Stando a quanto emerso e ricostruito in diversi provvedimenti giudiziari e disciplinari, le rivelazioni sarebbero clamorose. Il sovrintendente della polizia di Colonia in servizio quella notte ha infatti riferito alla commissione investigativa che il ministro dell’Interno del Nord Reno-Westfalia avrebbe cercato di usare la propria posizione per influenzare le indagini. Dall’ufficio del ministro sarebbe addirittura partita una telefonata per “consigliare” di eliminare la parola stupro da un rapporto di polizia compilato sulla base della testimonianza di una ragazza diciannovenne che aveva raccontato di essere stata circondata da diverse decine di uomini che l’avrebbero palpeggiata e penetrata con le dita. Di fronte alle proteste dell’ufficiale per quell’indebita ingerenza, il funzionario ministeriale si sarebbe difeso spiegando che l’ordine di cancellare quel rapporto sarebbe arrivato dallo stesso titolare del dicastero.

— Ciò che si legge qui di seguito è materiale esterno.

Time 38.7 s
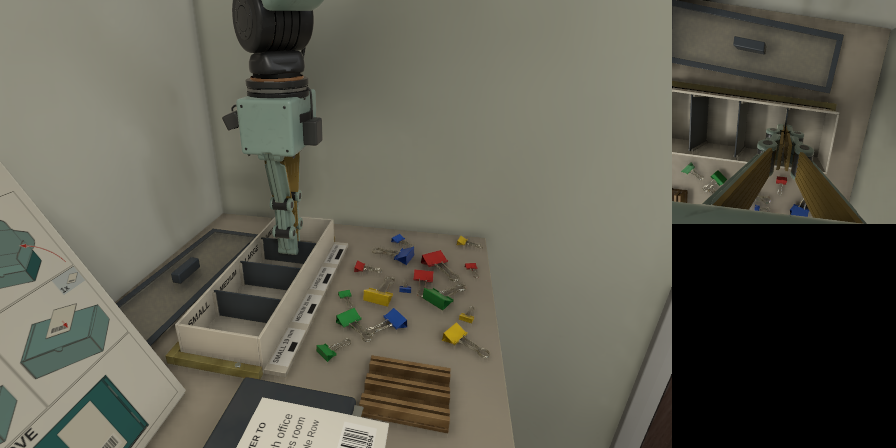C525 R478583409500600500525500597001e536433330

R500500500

Attenzione, la pentola sociale tedesca è in ebollizione. E il coperchio potrebbe saltare da un momento all’altro. E la conferma di questo ci arriva da un proxy molto significativo della Germania, ovvero quell’Austria che sta rafforzando i controlli al Brennero e che due settimane fa ha visto trionfare al primo turno delle presidenziali il candidato della destra anti-immigrazione, l’Fpo. Bene, lunedì il ministro dell’Interno austriaco ha reso noto un report riguardo le aggressioni a sfondo xenofobo nel Paese e il risultato è inquietante: gli attacchi razzisti compiuti da estremisti di destra sono saliti di oltre il 50% lo scorso anno, con islamici ed ebrei come bersagli prioritari. Stando ai dati, nel 2015 sono stati compiuti 1156 crimini razziali contro i 750 del 2014, un aumento del 54% a fronte, invece, di un calo netto degli attacchi compiuti da gruppi dell’estrema sinistra, scesi a 186 lo scorso anno dai 371 del 2014. Ma c’è di più, perché in base al report 259 persone hanno viaggiato dall’Austria verso Siria o Iraq lo scorso anno per unirsi all’Isis, 75 dei quali sarebbero già ritornati nel Paese alpino, mentre altri 43 sarebbero morti in combattimento.